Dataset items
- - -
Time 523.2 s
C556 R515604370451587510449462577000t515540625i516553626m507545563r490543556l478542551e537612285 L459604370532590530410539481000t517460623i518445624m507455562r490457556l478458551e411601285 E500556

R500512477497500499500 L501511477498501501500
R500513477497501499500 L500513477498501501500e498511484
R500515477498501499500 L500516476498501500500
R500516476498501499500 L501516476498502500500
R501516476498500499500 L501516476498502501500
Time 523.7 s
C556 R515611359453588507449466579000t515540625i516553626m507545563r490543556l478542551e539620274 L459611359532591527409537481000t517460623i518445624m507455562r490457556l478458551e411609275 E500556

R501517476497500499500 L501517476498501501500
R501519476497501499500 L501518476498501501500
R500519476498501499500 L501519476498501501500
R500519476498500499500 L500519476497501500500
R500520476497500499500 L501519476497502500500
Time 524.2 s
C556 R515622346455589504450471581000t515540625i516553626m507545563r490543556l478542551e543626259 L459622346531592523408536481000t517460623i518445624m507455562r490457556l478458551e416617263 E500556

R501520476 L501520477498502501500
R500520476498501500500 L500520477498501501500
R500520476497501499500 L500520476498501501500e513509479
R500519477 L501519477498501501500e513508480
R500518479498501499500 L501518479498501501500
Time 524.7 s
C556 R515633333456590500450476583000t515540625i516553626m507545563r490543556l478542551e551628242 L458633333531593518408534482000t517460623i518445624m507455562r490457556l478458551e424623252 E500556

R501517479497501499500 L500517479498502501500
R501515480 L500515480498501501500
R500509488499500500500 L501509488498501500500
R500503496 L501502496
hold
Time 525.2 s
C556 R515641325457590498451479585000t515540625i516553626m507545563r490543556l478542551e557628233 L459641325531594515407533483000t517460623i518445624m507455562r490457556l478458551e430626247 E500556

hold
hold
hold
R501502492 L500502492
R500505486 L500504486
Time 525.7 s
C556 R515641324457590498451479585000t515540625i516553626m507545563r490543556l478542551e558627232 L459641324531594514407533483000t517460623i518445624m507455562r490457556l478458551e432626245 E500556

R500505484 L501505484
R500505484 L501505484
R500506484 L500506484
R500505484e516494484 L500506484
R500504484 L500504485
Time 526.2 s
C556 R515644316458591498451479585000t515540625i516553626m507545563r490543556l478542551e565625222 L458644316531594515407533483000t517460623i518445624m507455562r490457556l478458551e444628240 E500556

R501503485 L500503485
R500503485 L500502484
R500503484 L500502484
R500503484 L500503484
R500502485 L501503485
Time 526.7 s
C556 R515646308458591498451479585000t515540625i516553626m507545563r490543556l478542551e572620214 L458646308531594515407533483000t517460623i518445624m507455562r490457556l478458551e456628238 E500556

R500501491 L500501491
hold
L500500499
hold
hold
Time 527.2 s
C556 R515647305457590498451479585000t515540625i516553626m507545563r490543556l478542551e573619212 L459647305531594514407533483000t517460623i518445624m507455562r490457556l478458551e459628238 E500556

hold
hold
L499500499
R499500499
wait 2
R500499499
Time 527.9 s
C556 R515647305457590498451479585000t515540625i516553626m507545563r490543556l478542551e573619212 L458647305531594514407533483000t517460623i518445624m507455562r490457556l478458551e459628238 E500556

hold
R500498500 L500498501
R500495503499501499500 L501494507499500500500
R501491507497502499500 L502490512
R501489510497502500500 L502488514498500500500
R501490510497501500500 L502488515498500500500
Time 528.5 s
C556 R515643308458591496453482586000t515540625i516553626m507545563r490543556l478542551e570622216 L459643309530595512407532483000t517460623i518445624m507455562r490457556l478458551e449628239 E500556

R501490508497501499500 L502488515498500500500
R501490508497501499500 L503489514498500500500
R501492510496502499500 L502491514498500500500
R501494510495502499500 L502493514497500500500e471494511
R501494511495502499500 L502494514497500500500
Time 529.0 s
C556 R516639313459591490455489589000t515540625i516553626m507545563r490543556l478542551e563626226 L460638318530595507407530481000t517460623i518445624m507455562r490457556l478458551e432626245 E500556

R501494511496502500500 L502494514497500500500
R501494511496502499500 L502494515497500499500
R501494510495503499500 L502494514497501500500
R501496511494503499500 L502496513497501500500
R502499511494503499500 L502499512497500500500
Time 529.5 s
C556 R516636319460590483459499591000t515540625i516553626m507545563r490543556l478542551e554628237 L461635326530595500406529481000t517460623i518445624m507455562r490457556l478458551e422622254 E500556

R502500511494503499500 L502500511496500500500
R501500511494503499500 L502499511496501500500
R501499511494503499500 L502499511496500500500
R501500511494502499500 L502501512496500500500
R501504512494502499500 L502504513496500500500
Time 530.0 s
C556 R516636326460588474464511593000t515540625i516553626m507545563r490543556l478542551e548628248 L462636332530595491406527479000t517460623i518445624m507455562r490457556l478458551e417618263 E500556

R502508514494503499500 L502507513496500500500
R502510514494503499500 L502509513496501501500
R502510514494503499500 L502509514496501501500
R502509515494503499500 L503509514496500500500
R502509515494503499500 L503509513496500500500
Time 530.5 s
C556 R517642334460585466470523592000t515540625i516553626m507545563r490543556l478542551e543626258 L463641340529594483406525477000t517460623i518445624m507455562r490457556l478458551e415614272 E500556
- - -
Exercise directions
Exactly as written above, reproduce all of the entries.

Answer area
Time 523.2 s
C556 R515604370451587510449462577000t515540625i516553626m507545563r490543556l478542551e537612285 L459604370532590530410539481000t517460623i518445624m507455562r490457556l478458551e411601285 E500556

R500512477497500499500 L501511477498501501500
R500513477497501499500 L500513477498501501500e498511484
R500515477498501499500 L500516476498501500500
R500516476498501499500 L501516476498502500500
R501516476498500499500 L501516476498502501500
Time 523.7 s
C556 R515611359453588507449466579000t515540625i516553626m507545563r490543556l478542551e539620274 L459611359532591527409537481000t517460623i518445624m507455562r490457556l478458551e411609275 E500556

R501517476497500499500 L501517476498501501500
R501519476497501499500 L501518476498501501500
R500519476498501499500 L501519476498501501500
R500519476498500499500 L500519476497501500500
R500520476497500499500 L501519476497502500500
Time 524.2 s
C556 R515622346455589504450471581000t515540625i516553626m507545563r490543556l478542551e543626259 L459622346531592523408536481000t517460623i518445624m507455562r490457556l478458551e416617263 E500556

R501520476 L501520477498502501500
R500520476498501500500 L500520477498501501500
R500520476497501499500 L500520476498501501500e513509479
R500519477 L501519477498501501500e513508480
R500518479498501499500 L501518479498501501500
Time 524.7 s
C556 R515633333456590500450476583000t515540625i516553626m507545563r490543556l478542551e551628242 L458633333531593518408534482000t517460623i518445624m507455562r490457556l478458551e424623252 E500556

R501517479497501499500 L500517479498502501500
R501515480 L500515480498501501500
R500509488499500500500 L501509488498501500500
R500503496 L501502496
hold
Time 525.2 s
C556 R515641325457590498451479585000t515540625i516553626m507545563r490543556l478542551e557628233 L459641325531594515407533483000t517460623i518445624m507455562r490457556l478458551e430626247 E500556

hold
hold
hold
R501502492 L500502492
R500505486 L500504486
Time 525.7 s
C556 R515641324457590498451479585000t515540625i516553626m507545563r490543556l478542551e558627232 L459641324531594514407533483000t517460623i518445624m507455562r490457556l478458551e432626245 E500556

R500505484 L501505484
R500505484 L501505484
R500506484 L500506484
R500505484e516494484 L500506484
R500504484 L500504485
Time 526.2 s
C556 R515644316458591498451479585000t515540625i516553626m507545563r490543556l478542551e565625222 L458644316531594515407533483000t517460623i518445624m507455562r490457556l478458551e444628240 E500556

R501503485 L500503485
R500503485 L500502484
R500503484 L500502484
R500503484 L500503484
R500502485 L501503485
Time 526.7 s
C556 R515646308458591498451479585000t515540625i516553626m507545563r490543556l478542551e572620214 L458646308531594515407533483000t517460623i518445624m507455562r490457556l478458551e456628238 E500556

R500501491 L500501491
hold
L500500499
hold
hold
Time 527.2 s
C556 R515647305457590498451479585000t515540625i516553626m507545563r490543556l478542551e573619212 L459647305531594514407533483000t517460623i518445624m507455562r490457556l478458551e459628238 E500556

hold
hold
L499500499
R499500499
wait 2
R500499499
Time 527.9 s
C556 R515647305457590498451479585000t515540625i516553626m507545563r490543556l478542551e573619212 L458647305531594514407533483000t517460623i518445624m507455562r490457556l478458551e459628238 E500556

hold
R500498500 L500498501
R500495503499501499500 L501494507499500500500
R501491507497502499500 L502490512
R501489510497502500500 L502488514498500500500
R501490510497501500500 L502488515498500500500
Time 528.5 s
C556 R515643308458591496453482586000t515540625i516553626m507545563r490543556l478542551e570622216 L459643309530595512407532483000t517460623i518445624m507455562r490457556l478458551e449628239 E500556

R501490508497501499500 L502488515498500500500
R501490508497501499500 L503489514498500500500
R501492510496502499500 L502491514498500500500
R501494510495502499500 L502493514497500500500e471494511
R501494511495502499500 L502494514497500500500
Time 529.0 s
C556 R516639313459591490455489589000t515540625i516553626m507545563r490543556l478542551e563626226 L460638318530595507407530481000t517460623i518445624m507455562r490457556l478458551e432626245 E500556

R501494511496502500500 L502494514497500500500
R501494511496502499500 L502494515497500499500
R501494510495503499500 L502494514497501500500
R501496511494503499500 L502496513497501500500
R502499511494503499500 L502499512497500500500
Time 529.5 s
C556 R516636319460590483459499591000t515540625i516553626m507545563r490543556l478542551e554628237 L461635326530595500406529481000t517460623i518445624m507455562r490457556l478458551e422622254 E500556

R502500511494503499500 L502500511496500500500
R501500511494503499500 L502499511496501500500
R501499511494503499500 L502499511496500500500
R501500511494502499500 L502501512496500500500
R501504512494502499500 L502504513496500500500
Time 530.0 s
C556 R516636326460588474464511593000t515540625i516553626m507545563r490543556l478542551e548628248 L462636332530595491406527479000t517460623i518445624m507455562r490457556l478458551e417618263 E500556

R502508514494503499500 L502507513496500500500
R502510514494503499500 L502509513496501501500
R502510514494503499500 L502509514496501501500
R502509515494503499500 L503509514496500500500
R502509515494503499500 L503509513496500500500
Time 530.5 s
C556 R517642334460585466470523592000t515540625i516553626m507545563r490543556l478542551e543626258 L463641340529594483406525477000t517460623i518445624m507455562r490457556l478458551e415614272 E500556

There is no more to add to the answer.